High-pressure non-compliant balloons and ultrahigh-pressure balloons (OPN; SIS Medical) are therapies that have been used over decades, however there is no compelling evidence to support improved procedural and/or clinical outcomes with their use. On the other hand, preclinical data suggest the resultant excessive coronary vessel wall stretch and deep injury are potent stimuli for neointimal hyperplasia2627. Currently, little evidence is available on the impact of IVL therapy on neointimal hyperplasia. It is, however, postulated that due to a low balloon inflation pressure of 4 atm, there would be less barotrauma to the vessel wall and potentially less neointimal hyperplasia. Also, IVL differentially fractures hard calcium layers rather than affecting soft intimal and medial tissues, potentially reducing vessel wall injury13.

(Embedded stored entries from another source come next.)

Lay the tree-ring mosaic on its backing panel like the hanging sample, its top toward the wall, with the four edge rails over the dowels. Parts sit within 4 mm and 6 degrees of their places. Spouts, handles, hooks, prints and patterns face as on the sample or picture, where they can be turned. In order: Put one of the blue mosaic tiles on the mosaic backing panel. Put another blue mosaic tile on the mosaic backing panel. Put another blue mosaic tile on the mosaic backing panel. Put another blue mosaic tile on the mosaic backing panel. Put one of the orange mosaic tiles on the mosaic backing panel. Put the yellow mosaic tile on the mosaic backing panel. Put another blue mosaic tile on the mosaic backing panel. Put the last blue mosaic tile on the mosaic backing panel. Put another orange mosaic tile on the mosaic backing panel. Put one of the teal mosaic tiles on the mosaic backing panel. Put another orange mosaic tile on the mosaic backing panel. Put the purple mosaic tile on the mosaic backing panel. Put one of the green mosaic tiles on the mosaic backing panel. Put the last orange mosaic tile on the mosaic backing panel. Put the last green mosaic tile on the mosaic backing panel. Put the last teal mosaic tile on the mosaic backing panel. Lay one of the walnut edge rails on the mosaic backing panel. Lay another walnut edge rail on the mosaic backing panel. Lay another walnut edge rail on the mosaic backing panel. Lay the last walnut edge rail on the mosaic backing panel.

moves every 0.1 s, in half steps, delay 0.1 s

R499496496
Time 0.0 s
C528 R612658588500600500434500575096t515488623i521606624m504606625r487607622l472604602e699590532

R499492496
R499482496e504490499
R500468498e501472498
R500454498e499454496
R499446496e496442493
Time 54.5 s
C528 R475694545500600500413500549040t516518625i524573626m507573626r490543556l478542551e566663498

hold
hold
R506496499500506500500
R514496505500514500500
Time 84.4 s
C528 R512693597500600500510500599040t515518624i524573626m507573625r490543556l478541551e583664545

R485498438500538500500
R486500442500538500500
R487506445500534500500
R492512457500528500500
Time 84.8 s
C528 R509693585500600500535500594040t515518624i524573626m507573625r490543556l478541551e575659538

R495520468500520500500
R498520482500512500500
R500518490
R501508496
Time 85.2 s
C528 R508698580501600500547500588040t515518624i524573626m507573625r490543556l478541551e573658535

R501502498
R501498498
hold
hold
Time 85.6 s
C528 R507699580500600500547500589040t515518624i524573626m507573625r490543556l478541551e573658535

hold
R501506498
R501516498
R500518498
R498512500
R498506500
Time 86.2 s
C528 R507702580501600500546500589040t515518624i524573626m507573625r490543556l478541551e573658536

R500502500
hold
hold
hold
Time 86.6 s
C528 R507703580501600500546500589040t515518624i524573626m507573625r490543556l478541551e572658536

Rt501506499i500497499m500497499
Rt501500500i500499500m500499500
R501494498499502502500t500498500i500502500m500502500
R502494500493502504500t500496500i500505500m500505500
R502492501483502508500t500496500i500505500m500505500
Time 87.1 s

These findings are representative of a single Australian centre and may not be generalisable to other institutions. This is an observational retrospective study lacking a concurrent control group, and not all variables are considered in the outcomes. Infrequent use of intracoronary imaging to ensure optimal lesion preparation and stent implantation is a disadvantage in our cohort. There is no long-term follow-up for our patients and future studies are required to investigate long-term procedural and clinical outcomes after IVL therapy.
Conclusions
In conclusion, our findings confirm the short-term safety and efficacy of IVL to manage severely calcified coronary lesions in broader clinical scenarios from stable CAD to ACS. Our outcomes are aligned with the current limited clinical trials, such as DISRUPT CAD III. Combination of the IVL Shockwave system with other adjunctive therapies is a viable option in balloon non-dilatable/uncrossable calcific stenosis.
Impact on daily practice
Our results demonstrate real-world short-term safety and efficacy of IVL to manage severely calcified coronary lesions in acute and chronic coronary syndromes. Combination of the IVL Shockwave system with other adjunctive therapies is a viable option in calcific stenoses which are undilatable/uncrossable by balloon. The IVL Shockwave system is easy to use, with less technical complexity and preparation than rotational atherectomy.
Acknowledgements
The authors would like to thank the entire cardiology department staff involved in the care of patients at Fiona Stanley Hospital.
Conflict of interest statement
The authors have no conflicts of interest to declare.